Will speaks with the straight-faced good humor of Louise Erdrich's Nanapush, whether he's describing his efforts to get back in shape or his affection for an old bear that comes rumbling around the house, pulling on Will's sympathies. But other scenes convey his sweaty fear while being stalked by thugs chanting, "Snitches die like witches." Way up here near the Arctic, government teachers who once tried to grind away the native culture have been replaced by drug dealers who impoverish and enslave the First Nation people. With infuriating condescension the local police complain that "Indians are the perfect buyers of drugs with [their] easy government money and predilections for dependency." In a moment of despair, Will confesses, "There are no heroes in this world. Not really. Just men and women who become old and tired and lose the strength to fight for what they love any longer."
In the novel's most moving section, Will flees even farther north to live alone in wilderness few people ever see. It's an experience beautifully rendered in the raw poetry of Boyden's prose. "Bush life is simple," Will says. "Repetitive. My father knew that only three necessities exist in the bush. Fire, shelter, and food. You dedicate your every waking moment either to the actual pursuit or to the thought of these three things. . . . I slowly became wild like a rabbit or a bear, living in the ground, emerging each morning to hunt and to prepare." There are richly drawn scenes of him coming upon a whale skeleton on the beach and watching a polar bear fall through the ceiling of his little hut. But this is no celebration of natural man. Away from the threat of Marius, Will's inner demons rise up: "Loneliness grew like moss out there, crawling onto my legs and onto my arms. Each morning that I woke, it had crawled up a little further," he says. "Soon it would cover me entirely so that I was camouflaged, invisible to the rest of the world, and so I talked to the trees and to the whisky jacks that had made a home near my own."
This is powerful and powerfully told, but the novel as a whole is weakened by the other story running through Will's. Alternating with his chapters are those narrated by Suzanne's older sister, Annie. While sitting by his hospital bed trying to coax him back to consciousness, Annie tells her uncle about her adventures in Toronto and New York when she went to look for her lost sister.
There are several odd missteps here, variations on the "mystical Indian" cliche that has stalked Western literature for many moons: Annie periodically endures epileptic seizures that are cast unconvincingly as visions. In Toronto she meets a homeless Indian dubbed Old Man who makes Orphic pronouncements about her true nature and her future. He assigns to her a hunky mute Indian who materializes at crucial moments to save her as she slips into the world of designer drugs and modeling that swallowed her sister.

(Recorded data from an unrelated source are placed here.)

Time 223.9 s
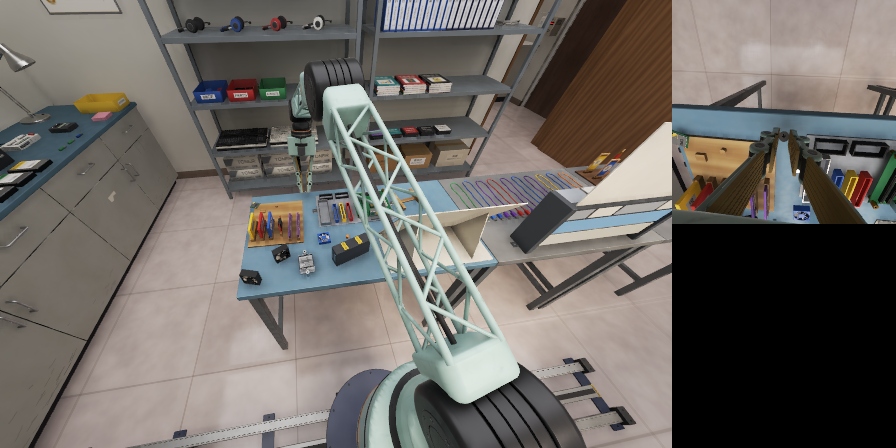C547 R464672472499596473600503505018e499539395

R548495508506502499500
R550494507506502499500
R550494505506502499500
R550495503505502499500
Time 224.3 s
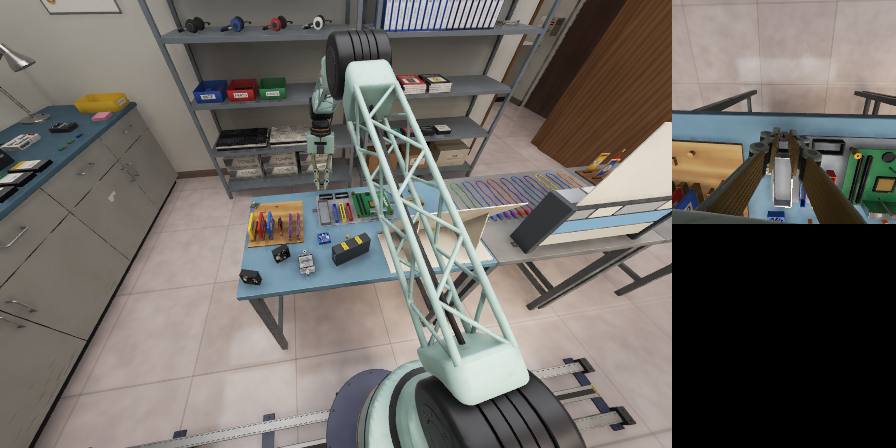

The corniness of these scenes is exacerbated by the blandness of Annie's description of her high life in New York. Supermodels, designer clothes, exclusive clubs, pricey narcotics, all this could be deliciously salacious or movingly bleak, but here it seems flat and abstract. Annie gets it partially right when she says, "Our family doesn't do well down south. . . . The world becomes an ugly, difficult place." Worse than ugly or difficult, it becomes a dull, colorless place, and too much of this story is set there to consider Through Black Spruce Canada's best of the year. (What about Gil Adamson's The Outlander, one of The Post's top five novels for 2008?) If only Through Black Spruce had stayed in Ontario with Will, Boyden's novel would have made a more successful import.